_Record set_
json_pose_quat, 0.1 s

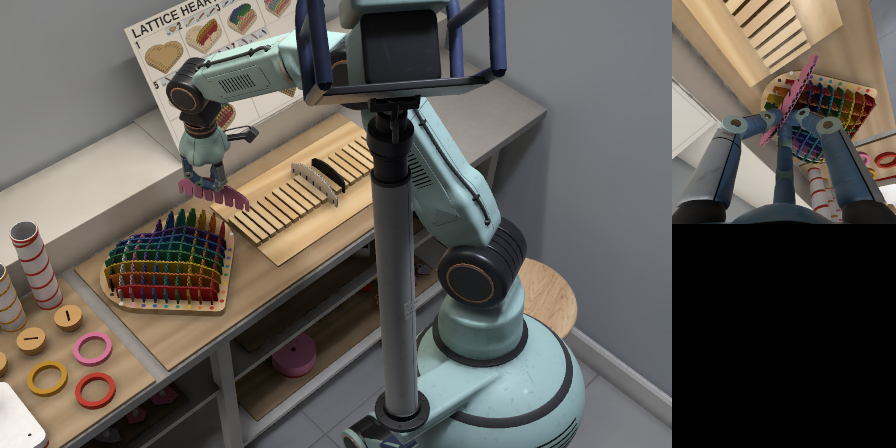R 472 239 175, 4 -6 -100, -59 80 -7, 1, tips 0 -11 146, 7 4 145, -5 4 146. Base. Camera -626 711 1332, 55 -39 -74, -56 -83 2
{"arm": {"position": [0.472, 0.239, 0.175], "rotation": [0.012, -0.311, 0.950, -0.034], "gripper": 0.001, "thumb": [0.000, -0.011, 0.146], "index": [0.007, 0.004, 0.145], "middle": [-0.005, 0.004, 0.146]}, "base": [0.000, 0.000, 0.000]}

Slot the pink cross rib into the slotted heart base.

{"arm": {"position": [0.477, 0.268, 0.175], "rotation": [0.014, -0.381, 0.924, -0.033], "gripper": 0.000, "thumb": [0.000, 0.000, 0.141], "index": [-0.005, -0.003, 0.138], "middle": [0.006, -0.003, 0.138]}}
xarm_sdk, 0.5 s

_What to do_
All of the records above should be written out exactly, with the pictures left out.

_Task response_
json_pose_quat, 0.1 s

R 472 239 175, 4 -6 -100, -59 80 -7, 1, tips 0 -11 146, 7 4 145, -5 4 146. Base. Camera -626 711 1332, 55 -39 -74, -56 -83 2
{"arm": {"position": [0.472, 0.239, 0.175], "rotation": [0.012, -0.311, 0.950, -0.034], "gripper": 0.001, "thumb": [0.000, -0.011, 0.146], "index": [0.007, 0.004, 0.145], "middle": [-0.005, 0.004, 0.146]}, "base": [0.000, 0.000, 0.000]}

Slot the pink cross rib into the slotted heart base.

{"arm": {"position": [0.477, 0.268, 0.175], "rotation": [0.014, -0.381, 0.924, -0.033], "gripper": 0.000, "thumb": [0.000, 0.000, 0.141], "index": [-0.005, -0.003, 0.138], "middle": [0.006, -0.003, 0.138]}}
xarm_sdk, 0.5 s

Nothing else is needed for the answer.